ChenghaoMou/text-dedup

Little refactor to allow imports from python instead of cli/subprocess

wuodar opened this issue · 3 comments

Currently, there is no real way to import deduplication algorithm and use it as a dependency in my python code without almost totally rewriting the content of main (the code under if __name__ == "__main__") - I think it would be beneficial to simply extract logic to sth. like main() function, and then in real "main" just construct parser, and pass parsed parameters to main.

It is definitely possible. But I will need some time testing them, as some scripts depend on global variables and specific multiprocessing setup.

Now it is possible to call each script's main function like this:

import click

from text_dedup.bloom_filter import main as bf_main
from text_dedup.utils import BloomFilterArgs
from text_dedup.utils import IOArgs
from text_dedup.utils import MetaArgs


ctx = click.Context(bf_main)
ctx.invoke(bf_main,
    io_args=IOArgs(
        path="allenai/c4",
        name="xh",
        split="train",
        cache_dir=".cache",
        output=".temp-output",
    ),
    meta_args=MetaArgs(
        column="text",
        batch_size=10000
    ),
    bloom_filter_args=BloomFilterArgs()
)

* the click context is necessary to bridge CLI and inline functions.

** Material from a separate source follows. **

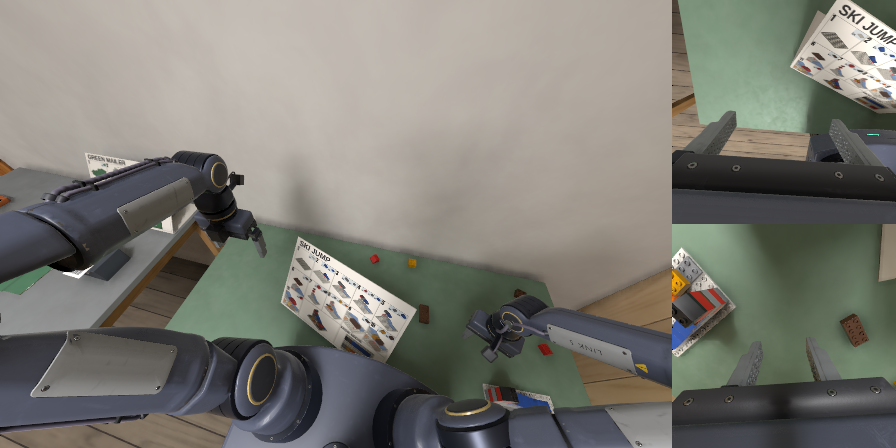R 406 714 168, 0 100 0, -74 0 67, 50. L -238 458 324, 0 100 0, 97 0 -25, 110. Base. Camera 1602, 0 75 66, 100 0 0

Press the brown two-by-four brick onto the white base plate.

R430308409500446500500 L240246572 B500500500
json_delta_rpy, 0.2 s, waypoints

Of course, you can always call each script with subprocess:

import subprocess

subprocess.run(
    [
        "python",
        "-m",
        "text_dedup.minhash",
        "--path",
        "allenai/c4",
        "--name",
        "xh",
        "--split",
        "train",
        "--cache_dir",
        ".cache",
        "--output",
        ".temp-output",
        "--column",
        "text",
        "--batch_size",
        "10000",
    ],
    capture_output=True,
    text=True,
)

Stale issue message